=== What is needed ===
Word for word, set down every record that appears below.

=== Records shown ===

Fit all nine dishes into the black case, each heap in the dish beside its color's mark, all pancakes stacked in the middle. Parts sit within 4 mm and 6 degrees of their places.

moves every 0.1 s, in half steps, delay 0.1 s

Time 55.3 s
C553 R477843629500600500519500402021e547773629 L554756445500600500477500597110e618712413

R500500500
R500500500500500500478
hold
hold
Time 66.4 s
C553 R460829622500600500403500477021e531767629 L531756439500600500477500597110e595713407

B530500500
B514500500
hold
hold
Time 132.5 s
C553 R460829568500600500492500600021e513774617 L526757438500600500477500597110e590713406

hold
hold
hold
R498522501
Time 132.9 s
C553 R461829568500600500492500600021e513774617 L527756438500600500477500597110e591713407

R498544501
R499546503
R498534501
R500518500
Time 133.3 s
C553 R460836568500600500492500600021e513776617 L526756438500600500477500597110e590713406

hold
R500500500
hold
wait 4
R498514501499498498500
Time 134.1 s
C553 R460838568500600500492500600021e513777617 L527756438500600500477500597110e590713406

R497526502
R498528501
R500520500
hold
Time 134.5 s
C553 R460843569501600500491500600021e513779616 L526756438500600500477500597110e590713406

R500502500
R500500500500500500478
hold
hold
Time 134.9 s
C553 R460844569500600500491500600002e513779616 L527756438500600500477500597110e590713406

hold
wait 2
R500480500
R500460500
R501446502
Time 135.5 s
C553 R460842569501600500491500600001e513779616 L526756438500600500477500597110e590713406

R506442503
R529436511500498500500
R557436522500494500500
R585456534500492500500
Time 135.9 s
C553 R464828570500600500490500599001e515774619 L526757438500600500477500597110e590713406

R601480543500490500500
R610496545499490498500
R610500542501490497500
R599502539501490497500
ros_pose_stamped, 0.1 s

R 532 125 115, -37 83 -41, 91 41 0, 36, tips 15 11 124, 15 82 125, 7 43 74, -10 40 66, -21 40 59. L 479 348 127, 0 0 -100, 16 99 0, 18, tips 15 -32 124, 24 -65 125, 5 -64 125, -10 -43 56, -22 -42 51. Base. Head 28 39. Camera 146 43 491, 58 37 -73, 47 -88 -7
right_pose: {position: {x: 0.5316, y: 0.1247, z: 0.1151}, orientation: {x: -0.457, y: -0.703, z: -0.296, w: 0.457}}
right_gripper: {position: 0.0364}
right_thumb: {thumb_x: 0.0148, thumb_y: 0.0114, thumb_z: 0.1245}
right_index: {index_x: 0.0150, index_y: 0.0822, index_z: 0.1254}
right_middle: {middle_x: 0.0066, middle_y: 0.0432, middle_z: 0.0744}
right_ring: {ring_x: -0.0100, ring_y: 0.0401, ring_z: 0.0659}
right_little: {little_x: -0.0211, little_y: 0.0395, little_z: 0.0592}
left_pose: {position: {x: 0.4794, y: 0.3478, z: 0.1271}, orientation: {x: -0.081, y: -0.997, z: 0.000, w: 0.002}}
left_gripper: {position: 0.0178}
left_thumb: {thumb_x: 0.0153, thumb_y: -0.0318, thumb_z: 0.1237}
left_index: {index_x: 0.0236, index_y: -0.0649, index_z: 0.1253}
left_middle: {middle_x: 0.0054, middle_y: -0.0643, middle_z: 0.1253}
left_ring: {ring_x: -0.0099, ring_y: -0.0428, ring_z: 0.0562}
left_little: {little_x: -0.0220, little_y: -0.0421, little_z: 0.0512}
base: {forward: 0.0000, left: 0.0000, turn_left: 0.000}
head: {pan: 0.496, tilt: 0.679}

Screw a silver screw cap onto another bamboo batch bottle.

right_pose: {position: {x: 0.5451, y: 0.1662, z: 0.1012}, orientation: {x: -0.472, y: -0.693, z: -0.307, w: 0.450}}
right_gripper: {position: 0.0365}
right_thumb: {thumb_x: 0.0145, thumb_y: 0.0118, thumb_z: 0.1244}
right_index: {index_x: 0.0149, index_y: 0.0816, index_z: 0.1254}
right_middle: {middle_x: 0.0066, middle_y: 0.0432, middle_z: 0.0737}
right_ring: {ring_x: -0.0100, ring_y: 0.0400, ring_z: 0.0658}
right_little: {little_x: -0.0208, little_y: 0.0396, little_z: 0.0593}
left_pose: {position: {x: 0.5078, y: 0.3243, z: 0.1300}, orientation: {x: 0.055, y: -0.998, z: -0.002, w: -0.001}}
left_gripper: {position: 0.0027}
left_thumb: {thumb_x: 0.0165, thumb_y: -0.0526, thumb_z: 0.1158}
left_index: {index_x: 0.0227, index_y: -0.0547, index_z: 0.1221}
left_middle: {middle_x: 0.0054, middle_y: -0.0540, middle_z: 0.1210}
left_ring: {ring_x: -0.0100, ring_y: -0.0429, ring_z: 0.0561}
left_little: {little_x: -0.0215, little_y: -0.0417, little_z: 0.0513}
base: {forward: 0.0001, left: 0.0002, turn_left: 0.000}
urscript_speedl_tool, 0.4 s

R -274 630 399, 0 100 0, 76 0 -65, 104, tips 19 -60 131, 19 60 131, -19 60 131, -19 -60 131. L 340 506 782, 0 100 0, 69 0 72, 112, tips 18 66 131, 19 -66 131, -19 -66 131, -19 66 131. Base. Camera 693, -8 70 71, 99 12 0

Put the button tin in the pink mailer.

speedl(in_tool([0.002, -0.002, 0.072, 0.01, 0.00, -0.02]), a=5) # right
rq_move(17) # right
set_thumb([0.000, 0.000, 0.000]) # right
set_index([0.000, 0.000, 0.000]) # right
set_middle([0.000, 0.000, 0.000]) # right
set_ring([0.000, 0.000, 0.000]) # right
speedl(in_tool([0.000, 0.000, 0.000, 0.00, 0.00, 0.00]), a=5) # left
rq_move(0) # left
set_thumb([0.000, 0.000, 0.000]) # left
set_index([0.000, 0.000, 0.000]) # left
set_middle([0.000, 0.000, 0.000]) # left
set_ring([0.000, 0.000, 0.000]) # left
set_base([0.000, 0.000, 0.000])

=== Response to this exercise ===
Fit all nine dishes into the black case, each heap in the dish beside its color's mark, all pancakes stacked in the middle. Parts sit within 4 mm and 6 degrees of their places.

moves every 0.1 s, in half steps, delay 0.1 s

Time 55.3 s
C553 R477843629500600500519500402021e547773629 L554756445500600500477500597110e618712413

R500500500
R500500500500500500478
hold
hold
Time 66.4 s
C553 R460829622500600500403500477021e531767629 L531756439500600500477500597110e595713407

B530500500
B514500500
hold
hold
Time 132.5 s
C553 R460829568500600500492500600021e513774617 L526757438500600500477500597110e590713406

hold
hold
hold
R498522501
Time 132.9 s
C553 R461829568500600500492500600021e513774617 L527756438500600500477500597110e591713407

R498544501
R499546503
R498534501
R500518500
Time 133.3 s
C553 R460836568500600500492500600021e513776617 L526756438500600500477500597110e590713406

hold
R500500500
hold
wait 4
R498514501499498498500
Time 134.1 s
C553 R460838568500600500492500600021e513777617 L527756438500600500477500597110e590713406

R497526502
R498528501
R500520500
hold
Time 134.5 s
C553 R460843569501600500491500600021e513779616 L526756438500600500477500597110e590713406

R500502500
R500500500500500500478
hold
hold
Time 134.9 s
C553 R460844569500600500491500600002e513779616 L527756438500600500477500597110e590713406

hold
wait 2
R500480500
R500460500
R501446502
Time 135.5 s
C553 R460842569501600500491500600001e513779616 L526756438500600500477500597110e590713406

R506442503
R529436511500498500500
R557436522500494500500
R585456534500492500500
Time 135.9 s
C553 R464828570500600500490500599001e515774619 L526757438500600500477500597110e590713406

R601480543500490500500
R610496545499490498500
R610500542501490497500
R599502539501490497500
ros_pose_stamped, 0.1 s

R 532 125 115, -37 83 -41, 91 41 0, 36, tips 15 11 124, 15 82 125, 7 43 74, -10 40 66, -21 40 59. L 479 348 127, 0 0 -100, 16 99 0, 18, tips 15 -32 124, 24 -65 125, 5 -64 125, -10 -43 56, -22 -42 51. Base. Head 28 39. Camera 146 43 491, 58 37 -73, 47 -88 -7
right_pose: {position: {x: 0.5316, y: 0.1247, z: 0.1151}, orientation: {x: -0.457, y: -0.703, z: -0.296, w: 0.457}}
right_gripper: {position: 0.0364}
right_thumb: {thumb_x: 0.0148, thumb_y: 0.0114, thumb_z: 0.1245}
right_index: {index_x: 0.0150, index_y: 0.0822, index_z: 0.1254}
right_middle: {middle_x: 0.0066, middle_y: 0.0432, middle_z: 0.0744}
right_ring: {ring_x: -0.0100, ring_y: 0.0401, ring_z: 0.0659}
right_little: {little_x: -0.0211, little_y: 0.0395, little_z: 0.0592}
left_pose: {position: {x: 0.4794, y: 0.3478, z: 0.1271}, orientation: {x: -0.081, y: -0.997, z: 0.000, w: 0.002}}
left_gripper: {position: 0.0178}
left_thumb: {thumb_x: 0.0153, thumb_y: -0.0318, thumb_z: 0.1237}
left_index: {index_x: 0.0236, index_y: -0.0649, index_z: 0.1253}
left_middle: {middle_x: 0.0054, middle_y: -0.0643, middle_z: 0.1253}
left_ring: {ring_x: -0.0099, ring_y: -0.0428, ring_z: 0.0562}
left_little: {little_x: -0.0220, little_y: -0.0421, little_z: 0.0512}
base: {forward: 0.0000, left: 0.0000, turn_left: 0.000}
head: {pan: 0.496, tilt: 0.679}

Screw a silver screw cap onto another bamboo batch bottle.

right_pose: {position: {x: 0.5451, y: 0.1662, z: 0.1012}, orientation: {x: -0.472, y: -0.693, z: -0.307, w: 0.450}}
right_gripper: {position: 0.0365}
right_thumb: {thumb_x: 0.0145, thumb_y: 0.0118, thumb_z: 0.1244}
right_index: {index_x: 0.0149, index_y: 0.0816, index_z: 0.1254}
right_middle: {middle_x: 0.0066, middle_y: 0.0432, middle_z: 0.0737}
right_ring: {ring_x: -0.0100, ring_y: 0.0400, ring_z: 0.0658}
right_little: {little_x: -0.0208, little_y: 0.0396, little_z: 0.0593}
left_pose: {position: {x: 0.5078, y: 0.3243, z: 0.1300}, orientation: {x: 0.055, y: -0.998, z: -0.002, w: -0.001}}
left_gripper: {position: 0.0027}
left_thumb: {thumb_x: 0.0165, thumb_y: -0.0526, thumb_z: 0.1158}
left_index: {index_x: 0.0227, index_y: -0.0547, index_z: 0.1221}
left_middle: {middle_x: 0.0054, middle_y: -0.0540, middle_z: 0.1210}
left_ring: {ring_x: -0.0100, ring_y: -0.0429, ring_z: 0.0561}
left_little: {little_x: -0.0215, little_y: -0.0417, little_z: 0.0513}
base: {forward: 0.0001, left: 0.0002, turn_left: 0.000}
urscript_speedl_tool, 0.4 s

R -274 630 399, 0 100 0, 76 0 -65, 104, tips 19 -60 131, 19 60 131, -19 60 131, -19 -60 131. L 340 506 782, 0 100 0, 69 0 72, 112, tips 18 66 131, 19 -66 131, -19 -66 131, -19 66 131. Base. Camera 693, -8 70 71, 99 12 0

Put the button tin in the pink mailer.

speedl(in_tool([0.002, -0.002, 0.072, 0.01, 0.00, -0.02]), a=5) # right
rq_move(17) # right
set_thumb([0.000, 0.000, 0.000]) # right
set_index([0.000, 0.000, 0.000]) # right
set_middle([0.000, 0.000, 0.000]) # right
set_ring([0.000, 0.000, 0.000]) # right
speedl(in_tool([0.000, 0.000, 0.000, 0.00, 0.00, 0.00]), a=5) # left
rq_move(0) # left
set_thumb([0.000, 0.000, 0.000]) # left
set_index([0.000, 0.000, 0.000]) # left
set_middle([0.000, 0.000, 0.000]) # left
set_ring([0.000, 0.000, 0.000]) # left
set_base([0.000, 0.000, 0.000])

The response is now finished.